India’s Savya Rasa has brought collaborative cooking with Ireland’s most eminent Indian chef and restaurant, aka Pickle, Chef Sunil Ghai’s invention that offers a reliable Indian cooking experience that emphasizes the North Indian cuisine cooked with the finest Irish produce. Excerpts from the interview:
Tell us a bit about yourself and your culinary journey?
I was born and raised in Gwalior and come from a Punjabi family and the love of good food runs through our veins! Perhaps inspired by my foodie family adventures, I decided to do my hotel management from Gwalior. I started working early at the age of 17. My childhood memories center around food. We loved to cook and celebrate with delicious food. I met the love of my life and got married to Shitti Ghai (Leena) who is from Shimla and moved to Ireland in 2001 and made this beautiful country our home. It was in 2016 that I started with a gastronomic journey and opened a restaurant in 2017 and another in 2020. My culinary skills received some recognition and I was lucky to win the award for the best leader of Ireland twice. I have been the recipient of the Best Indian Chef in Ireland award four times. My restaurant has also been awarded several times.
Why did you choose a South Indian restaurant for your first international restaurant when Pickle is from North India?
At Pickle, there’s a story behind every dish – a reminiscence or relationship behind the fragrant sauces, boulevard dishes, complex stewed meats that relate to the homecoming idea of using fresh ingredients, locally sourced and cooked with love.
Savya Rasa’s cuisine redefines coastal culture at its best; a vigilant and comprehensive study of South Indian cuisine that takes you back to dark times; unfinished without the finesse and novelty Chef Sheik Mohideen brings with it. Sheik’s extensive 15-year gastronomic journey speaks volumes about him as he fervently strives to set milestones with new projects, every fleeting day. The food artist credits the credit for tracing the roots and restoring them like molds by performing the almost unmanageable task of retaining culture through every recipe.
A union between the two, has been set up to create a one-of-a-kind tasting menu cooked with the finest Irish produce, showcasing the restaurant what the best South Indian cuisine has to offer. The Pickle team is exceptionally enthusiastic about working with Savya Rasa, and the name of the restaurant seems to perfectly sum up why: Savya Rasa was created to celebrate the richness of South Indian cuisine and culture. Very often, thanks to stereotypes, many people outside South India consider Idli, Vada, Sambar, Dosa, etc. like classic South Indian dishes. However, South Indian cuisine has all of this and more to offer. With the food Sheik creates, Savya Rasa seems to fit the bill perfectly. We organize dinners on our two grounds. In 2023 I will be traveling to Savya Rasa to present my culinary philosophy of what we do at Pickle here in Dublin.
What was the favorite dish of the Savya Rasa pop-up guests at Pickle?

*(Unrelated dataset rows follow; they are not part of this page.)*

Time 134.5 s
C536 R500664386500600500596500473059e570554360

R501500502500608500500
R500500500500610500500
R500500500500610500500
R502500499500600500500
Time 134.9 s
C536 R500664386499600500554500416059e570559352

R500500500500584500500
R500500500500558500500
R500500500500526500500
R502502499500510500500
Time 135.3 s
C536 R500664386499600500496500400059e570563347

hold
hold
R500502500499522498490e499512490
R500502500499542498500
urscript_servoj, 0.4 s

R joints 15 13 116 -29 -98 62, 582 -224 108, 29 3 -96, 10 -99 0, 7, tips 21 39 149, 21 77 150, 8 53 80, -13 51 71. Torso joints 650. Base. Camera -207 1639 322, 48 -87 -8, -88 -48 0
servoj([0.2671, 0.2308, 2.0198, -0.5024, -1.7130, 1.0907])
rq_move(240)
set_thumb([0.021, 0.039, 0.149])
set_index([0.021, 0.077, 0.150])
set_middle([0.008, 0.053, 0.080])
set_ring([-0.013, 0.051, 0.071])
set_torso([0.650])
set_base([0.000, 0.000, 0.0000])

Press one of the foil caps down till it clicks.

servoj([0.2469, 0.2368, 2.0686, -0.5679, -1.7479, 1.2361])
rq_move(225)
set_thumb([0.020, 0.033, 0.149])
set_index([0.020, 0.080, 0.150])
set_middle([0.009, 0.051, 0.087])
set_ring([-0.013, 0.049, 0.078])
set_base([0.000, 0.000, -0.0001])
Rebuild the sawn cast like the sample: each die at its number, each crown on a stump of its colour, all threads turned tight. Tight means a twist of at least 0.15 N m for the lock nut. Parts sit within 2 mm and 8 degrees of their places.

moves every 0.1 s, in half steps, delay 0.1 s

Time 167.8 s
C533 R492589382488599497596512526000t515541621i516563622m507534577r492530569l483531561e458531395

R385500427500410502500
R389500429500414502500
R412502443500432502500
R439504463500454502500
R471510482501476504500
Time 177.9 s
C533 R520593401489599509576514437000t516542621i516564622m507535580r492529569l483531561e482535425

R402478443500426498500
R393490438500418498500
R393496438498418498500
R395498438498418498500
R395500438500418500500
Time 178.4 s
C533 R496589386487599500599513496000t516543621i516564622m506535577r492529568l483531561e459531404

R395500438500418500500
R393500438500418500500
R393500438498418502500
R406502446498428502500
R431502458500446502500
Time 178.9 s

Guests loved the tasting menus. Savya Rasa had taken over the entire restaurant for the weekend and we only sold the Special Menu (at the price of 80 Euros). It was a huge success. However, one dish that really stood out was “Sainu Thahta’s Chicken Kebab with Coconut Cashew Cream”, which is tender pieces of chicken marinated with cashew cream. , coconut milk, ginger and garlic paste, salt, green chillies, coriander paste, skewered and grilled. on a hot plate. A Malabar home caterer and maker called “SAINU Thatha” invented this from the influence of Arabic skewers and modified it with his native ingredients in Malappuram district of Kerala.
Which ingredient do you prefer to work with?
I like to cook fresh seafood with fresh herbs like cilantro, mint and basil. I like the taste of rapeseed oil. It reminds me of my mother using mustard oil all the time while cooking. The flavors come out so well with canola oil, especially if you’re cooking Irish lamb, vegetable curries, or even tempered lentils.
What is your favorite dish to cook at home?
I like to cook chole bhature at home or simple yellow lentils, matar mushrooms and aloo gobhi with pulao and chapati with boondi raita – simple holistic Indian dishes. Chole Bhature has a special place in my heart as my dad loved it and always brought it whenever he brought home food. In 2019, while I was on vacation in India, my dad asked me to do chole bhature. I was under immense pressure as I knew he was quite knowledgeable about this dish. Luckily he loved it and told me to do it again when I get back next year. But unfortunately, it never happened again!
What is your favorite kitchen equipment?
The good old mortar and pestle. My mother is my inspiration and she has never used a grinder or blender. I saw her making all the spice pastes and powders in a mortar and pestle.